Ve bu ölçüm yapıldığında henüz pandemik hayat başlamamıştı.
Şimdi ise;
Acemler’in yükü günlük 240 binlere dayanmış durumda.
Birkaç gündür dikkatimizi çekiyor.
Büyükşehir Belediyesi, Acemler bölgesinde ciddi çalışmalar yapıyor.
Mesela;
İzmir yönüne gidecek araçların oluşturduğu yoğunluğu azaltmak için ilave şerit çalışması yapılıyor.
Yine;
Ali Osman Sönmez Devlet Hastanesi karşısındaki alana kazandırılacak otobüs ve özel araçlar için otopark projesi de hızla ilerliyor ki Batı Garajı’nda bulunan otobüs alanı da yapımı süren yere taşınacak.
Keza;
Acemler Emniyet Müdürlüğü önüne projelendirilen tüp geçit inşaatı da hızla ilerliyor.
Tıpkı;
Çevre Yolu’ndan BUSKİ önüne uzanan hatta sürdürülen şerit genişlemesi çalışması gibi.
İşte;
Bu çalışmalar tamamlanıp hayata geçirildiğinde bölgedeki trafik yoğunluğu da azalmış olacak.
Ve tabi;
Yapımı yılan hikayesine dönen Yalova Yolu’ndaki T2 raylı sistem hattında da artık sona geliniyor, keza tamamlanma ihalesi bitti ve onay aldı.
Şu da bir gerçek.
Bursa’da 3 kişiye 1 araç düşüyor.
Bu oran, Türkiye ortalamasının üzerinde.
Dahası;
3 milyon nüfusun, 2 milyon 200 bini kent merkezinde yaşıyor.
Benzer durum İstanbul, Ankara ve İzmir’de de yaşanıyor.
Trafik akışları eskisi gibi değil pandemi nedeniyle.
Bu konuyu;
Büyükşehir Belediye Başkanı Alinur Aktaş’la konuşurken bir şeye dikkat çekti.
“Tüm dünyanın konuşup çözümler üretmeye çalıştığı trafik konusunun sadece yol yaparak, genişleterek veya otoparkla çözülemeyeceğini” söyleyen Aktaş, buna rağmen Bursa Büyükşehir Belediyesi’nin kaynaklarının büyük kısmının, ulaşım ve trafik için kullanıldığını söyledi.
Ama;
Bir noktaya da değindi.
Ve;
“Tüm kentlerin yaşadığı bu sorunu sadece fiziki değişim olarak düşünmekten ziyade, sistem olarak da değişimi düşünmeliyiz” dedi.
Örnek de verdi.
“Mesela” dedi “En düzenli kentlerin bulunduğu Güney Kore’de çok daha fazla nüfus ve trafik var.
Ama orada şöyle bir sistem işliyor.
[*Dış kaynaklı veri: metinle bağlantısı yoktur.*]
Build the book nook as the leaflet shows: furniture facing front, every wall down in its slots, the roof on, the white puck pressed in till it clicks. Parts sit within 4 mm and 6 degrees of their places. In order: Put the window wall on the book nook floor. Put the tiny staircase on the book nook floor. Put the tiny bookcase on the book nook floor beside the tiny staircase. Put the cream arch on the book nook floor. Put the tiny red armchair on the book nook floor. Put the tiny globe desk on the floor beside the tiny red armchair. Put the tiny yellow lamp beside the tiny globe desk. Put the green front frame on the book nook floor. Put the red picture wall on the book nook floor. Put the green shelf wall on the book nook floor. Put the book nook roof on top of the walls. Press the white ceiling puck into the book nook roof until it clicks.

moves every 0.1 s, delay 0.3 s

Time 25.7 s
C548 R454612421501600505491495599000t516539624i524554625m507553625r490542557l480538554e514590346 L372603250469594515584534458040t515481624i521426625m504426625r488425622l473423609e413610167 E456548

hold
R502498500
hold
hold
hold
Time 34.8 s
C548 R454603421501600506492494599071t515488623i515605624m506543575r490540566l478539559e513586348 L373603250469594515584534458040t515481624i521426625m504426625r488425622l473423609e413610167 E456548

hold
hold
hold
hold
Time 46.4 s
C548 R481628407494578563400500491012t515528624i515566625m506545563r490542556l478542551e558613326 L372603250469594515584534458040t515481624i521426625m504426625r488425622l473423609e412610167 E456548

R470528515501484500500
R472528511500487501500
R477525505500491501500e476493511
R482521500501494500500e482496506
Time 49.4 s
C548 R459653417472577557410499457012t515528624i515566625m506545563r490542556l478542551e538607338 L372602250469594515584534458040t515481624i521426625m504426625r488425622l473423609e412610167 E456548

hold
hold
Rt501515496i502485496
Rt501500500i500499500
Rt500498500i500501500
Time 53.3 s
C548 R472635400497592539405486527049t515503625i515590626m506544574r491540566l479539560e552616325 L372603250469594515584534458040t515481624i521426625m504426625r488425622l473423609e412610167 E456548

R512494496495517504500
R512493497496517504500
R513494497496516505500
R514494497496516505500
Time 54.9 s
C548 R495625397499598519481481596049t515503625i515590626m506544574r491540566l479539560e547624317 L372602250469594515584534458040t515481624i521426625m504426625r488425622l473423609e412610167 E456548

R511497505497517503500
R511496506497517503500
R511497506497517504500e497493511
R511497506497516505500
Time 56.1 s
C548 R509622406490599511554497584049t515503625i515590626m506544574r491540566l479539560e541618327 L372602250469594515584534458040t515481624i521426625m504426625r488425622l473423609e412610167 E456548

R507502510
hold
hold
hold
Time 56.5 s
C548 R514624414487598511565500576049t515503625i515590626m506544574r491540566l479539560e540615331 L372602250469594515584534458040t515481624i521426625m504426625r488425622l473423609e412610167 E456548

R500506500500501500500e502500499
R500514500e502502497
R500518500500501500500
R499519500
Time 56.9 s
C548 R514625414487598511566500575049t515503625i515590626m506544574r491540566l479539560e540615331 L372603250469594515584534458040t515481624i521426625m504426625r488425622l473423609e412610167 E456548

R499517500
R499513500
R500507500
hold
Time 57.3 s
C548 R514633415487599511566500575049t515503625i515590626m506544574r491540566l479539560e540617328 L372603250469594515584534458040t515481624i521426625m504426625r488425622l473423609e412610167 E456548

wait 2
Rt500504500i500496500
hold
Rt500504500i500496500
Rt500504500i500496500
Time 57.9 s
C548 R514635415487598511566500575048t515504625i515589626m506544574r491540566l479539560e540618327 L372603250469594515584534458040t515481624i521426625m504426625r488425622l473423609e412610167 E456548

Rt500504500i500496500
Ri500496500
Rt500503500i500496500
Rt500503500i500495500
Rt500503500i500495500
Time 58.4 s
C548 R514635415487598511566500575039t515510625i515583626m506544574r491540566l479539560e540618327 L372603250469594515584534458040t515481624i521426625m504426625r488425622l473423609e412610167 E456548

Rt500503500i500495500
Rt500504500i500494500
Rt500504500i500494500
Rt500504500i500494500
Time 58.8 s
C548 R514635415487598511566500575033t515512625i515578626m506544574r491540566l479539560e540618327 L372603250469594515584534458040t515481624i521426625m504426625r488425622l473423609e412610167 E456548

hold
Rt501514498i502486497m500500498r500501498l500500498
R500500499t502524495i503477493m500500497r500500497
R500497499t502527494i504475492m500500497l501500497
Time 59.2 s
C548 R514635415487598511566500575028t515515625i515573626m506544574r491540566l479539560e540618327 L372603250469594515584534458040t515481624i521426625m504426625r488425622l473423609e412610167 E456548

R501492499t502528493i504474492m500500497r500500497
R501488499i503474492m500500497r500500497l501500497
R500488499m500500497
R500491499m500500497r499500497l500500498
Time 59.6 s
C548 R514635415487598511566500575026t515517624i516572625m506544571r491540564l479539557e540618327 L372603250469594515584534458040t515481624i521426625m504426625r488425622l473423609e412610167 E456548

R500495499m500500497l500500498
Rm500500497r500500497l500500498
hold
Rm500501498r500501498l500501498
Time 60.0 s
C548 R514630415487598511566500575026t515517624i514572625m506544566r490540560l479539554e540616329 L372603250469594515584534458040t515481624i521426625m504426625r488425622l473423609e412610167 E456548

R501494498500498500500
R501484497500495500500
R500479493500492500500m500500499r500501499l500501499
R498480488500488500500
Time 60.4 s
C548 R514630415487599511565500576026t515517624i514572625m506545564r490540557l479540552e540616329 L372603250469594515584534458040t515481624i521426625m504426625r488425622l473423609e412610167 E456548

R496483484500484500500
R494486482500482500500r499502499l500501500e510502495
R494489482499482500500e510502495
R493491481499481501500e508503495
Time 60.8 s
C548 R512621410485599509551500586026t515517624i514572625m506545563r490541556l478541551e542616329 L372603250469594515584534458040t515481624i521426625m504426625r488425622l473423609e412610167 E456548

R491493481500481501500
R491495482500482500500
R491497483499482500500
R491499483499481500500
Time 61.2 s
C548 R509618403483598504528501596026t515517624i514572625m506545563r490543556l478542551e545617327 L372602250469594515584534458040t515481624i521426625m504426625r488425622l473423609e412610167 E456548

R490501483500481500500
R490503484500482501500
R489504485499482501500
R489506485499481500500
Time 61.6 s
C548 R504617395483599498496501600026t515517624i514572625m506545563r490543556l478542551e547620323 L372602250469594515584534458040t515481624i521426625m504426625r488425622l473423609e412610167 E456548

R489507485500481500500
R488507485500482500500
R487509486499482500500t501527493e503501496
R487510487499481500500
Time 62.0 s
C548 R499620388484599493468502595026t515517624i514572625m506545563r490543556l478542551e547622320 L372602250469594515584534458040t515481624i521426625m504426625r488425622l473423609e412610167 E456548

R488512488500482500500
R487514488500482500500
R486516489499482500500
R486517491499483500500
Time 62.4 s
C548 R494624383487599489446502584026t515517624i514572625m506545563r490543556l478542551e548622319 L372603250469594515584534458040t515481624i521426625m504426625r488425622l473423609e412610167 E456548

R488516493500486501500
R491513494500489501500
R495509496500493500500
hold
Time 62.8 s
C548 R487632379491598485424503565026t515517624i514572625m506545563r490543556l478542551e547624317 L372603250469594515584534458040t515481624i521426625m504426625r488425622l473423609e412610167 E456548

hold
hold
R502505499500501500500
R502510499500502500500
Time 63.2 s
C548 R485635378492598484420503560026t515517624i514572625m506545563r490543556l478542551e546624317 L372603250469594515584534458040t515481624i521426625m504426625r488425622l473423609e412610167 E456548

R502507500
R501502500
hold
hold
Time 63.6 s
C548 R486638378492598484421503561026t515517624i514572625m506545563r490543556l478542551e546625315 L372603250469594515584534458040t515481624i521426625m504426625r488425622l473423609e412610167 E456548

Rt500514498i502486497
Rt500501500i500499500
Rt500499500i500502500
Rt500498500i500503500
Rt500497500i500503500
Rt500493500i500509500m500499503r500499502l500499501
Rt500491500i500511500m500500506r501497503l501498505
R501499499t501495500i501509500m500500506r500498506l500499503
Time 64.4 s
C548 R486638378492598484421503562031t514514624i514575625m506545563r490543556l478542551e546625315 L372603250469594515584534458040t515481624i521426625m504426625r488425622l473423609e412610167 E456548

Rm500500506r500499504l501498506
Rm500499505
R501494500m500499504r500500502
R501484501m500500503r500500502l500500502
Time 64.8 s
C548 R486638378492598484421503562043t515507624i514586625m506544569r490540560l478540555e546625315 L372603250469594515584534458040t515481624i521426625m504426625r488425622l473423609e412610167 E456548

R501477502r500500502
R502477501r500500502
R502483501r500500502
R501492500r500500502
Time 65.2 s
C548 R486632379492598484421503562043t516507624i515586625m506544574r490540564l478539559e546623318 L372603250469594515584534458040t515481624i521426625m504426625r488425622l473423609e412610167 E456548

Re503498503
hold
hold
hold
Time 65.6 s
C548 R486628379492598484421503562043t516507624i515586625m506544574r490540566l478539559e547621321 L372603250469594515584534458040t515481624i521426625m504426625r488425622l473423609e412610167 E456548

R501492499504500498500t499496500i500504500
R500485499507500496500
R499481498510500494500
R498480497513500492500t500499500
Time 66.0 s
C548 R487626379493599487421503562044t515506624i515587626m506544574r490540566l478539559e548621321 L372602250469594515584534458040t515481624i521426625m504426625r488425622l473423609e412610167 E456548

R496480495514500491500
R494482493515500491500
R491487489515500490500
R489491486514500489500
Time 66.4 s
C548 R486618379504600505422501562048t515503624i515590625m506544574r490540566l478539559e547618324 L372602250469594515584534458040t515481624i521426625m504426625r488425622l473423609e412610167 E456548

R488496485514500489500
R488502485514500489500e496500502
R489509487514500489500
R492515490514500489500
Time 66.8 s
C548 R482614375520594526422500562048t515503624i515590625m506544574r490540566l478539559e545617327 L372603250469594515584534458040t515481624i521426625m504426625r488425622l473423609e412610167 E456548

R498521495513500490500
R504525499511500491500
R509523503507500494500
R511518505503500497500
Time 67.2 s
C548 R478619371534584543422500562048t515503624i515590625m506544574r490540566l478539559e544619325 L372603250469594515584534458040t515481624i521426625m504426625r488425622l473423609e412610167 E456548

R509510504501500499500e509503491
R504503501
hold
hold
Arabada tek kişi varsa en sağdan, iki kişi varsa orta şeritten, üç kişi varsa sol şeritten gidiyor ve kurallara herkes riayet ediyor, denetleniyor da”
Başkan Aktaş;
Bu örnekten sonra şunu da söyledi:
“Biz belediye olarak yatırımları yaparken tüm tarafların da bu konuda bir irade koyması ve arkasında durması gerekiyor.
Acemler sorununa gelmeden, farklı kurullarla 100 binlik yeni plan tartışılıyor, yakında da Meclis’imize gelecek. Ne var ki, 1998’deki planla ilgili öngörü nüfusunu geçmemişiz henüz, fakat kurgusu yanlış yapılmış.
Bu nedenle tüm dünyanın mücadele ettiği trafik sorununa yönelik, ilgili kurullara ve vatandaşlarımıza düşen konular da var”
Başkan Aktaş’ın haklı olduğu yönleri yok değil.
Bu soruna paydaş olan tüm kurum ve kuruluşlar ile araç sahiplerinin de dahil olması ve ortaya bir sistem konulması gerekiyor.
Emniyet Müdürlüğü’nün de devrede olması gerekiyor.
Keza;
Tüm dünyada konuşulduğu üzere, virüsün yarattığı korku nedeniyle artık hiçbir şey eskisi gibi olmayacak, korkular sürecek, alışkanlıklar değişecek (ki değişti), özel araç kullanımı da pandemi öncesinden çok daha fazla olarak kalacak yaşantımızda.
Bu nedenle, İstanbul’da da yaşandığı üzere bu sorunu direkt olarak siyasi mekanizmaya bağlamamak gerekiyor.